A Simple Script to Understand Screen Space
  • Remove (or uncheck) all optional components on Wolf other than Sprite Renderer.
  • Create a new script in your Project-Assets-Scripts folder:   Project-Create-C# Script
    Name the script (say): UnderstandingScreenSpace
    Drag the script onto Wolf.
  • Edit the script to match (1) at right.
    • line 12:
      Input.mousePosition  returns a  Vector3 :
      • the first two coordinates ($\,x\,$ and $\,y\,$) are the Screen Space coordinates of the current mouse position
      • The $\,z\,$-value of  Input.mousePosition  is always zero.
    • line 18:
      Input.GetMouseButtonDown(0)
      Returns  true  during the frame the user presses the given mouse button.
      For me, the integer  button  value of  0  corresponds to the left mouse button.
    • When Can You Omit Curly Braces in an ‘If’ Statement?
      line 19:
      If there is only a single statement in the body of a C#  ‘if () { }’  statement, then the curly braces can (optionally) be omitted.
    • line 19:
      Vector3.x ,   Vector3.y
      Each returns a float containing the specified coordinate of  Vector3.
  • Play the game to run the script.
    Some sample console output is shown below.
  • Change the size of your screen and play the game again to see different output.

(1) the  UnderstandingScreenSpace.cs  script
a text file containing this UnderstandingScreenSpace code

The screen is dark blue.
My four approximate clicked corners are shown.

sample console output

Starting Mouse Position
gives the Screen Space coordinates of my  Play  button.

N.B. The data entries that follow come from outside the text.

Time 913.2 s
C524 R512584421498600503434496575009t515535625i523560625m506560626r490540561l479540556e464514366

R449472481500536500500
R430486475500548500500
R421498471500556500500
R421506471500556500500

I left-mouse-clicked the four (approximate) screen corners, in this order:
(1) lower left corner
(2) upper left corner
(3) upper right corner
(4) lower right corner
CAMERAS
For reference:
Basic Information on Cameras
  • User Views World Through a Camera
    The user views the game world through a camera.
    A camera displays scene content to the user.
  • Main Camera
    When a new scene is created, a Main Camera component is always included.
  • No Active Camera? You See Nothing!
    Unless you have an active camera, you won't see anything when you play the game.

    Try this experiment:
    • Select Main Camera in Hierarchy.
    • Uncheck Main Camera in Inspector, to (temporarily) remove this component. Immediately, your Camera Preview will disappear.
    • Play the game.
      You'll see something like the message in (1) at right.
    • Be sure to enable (check) the Main Camera component when you're done!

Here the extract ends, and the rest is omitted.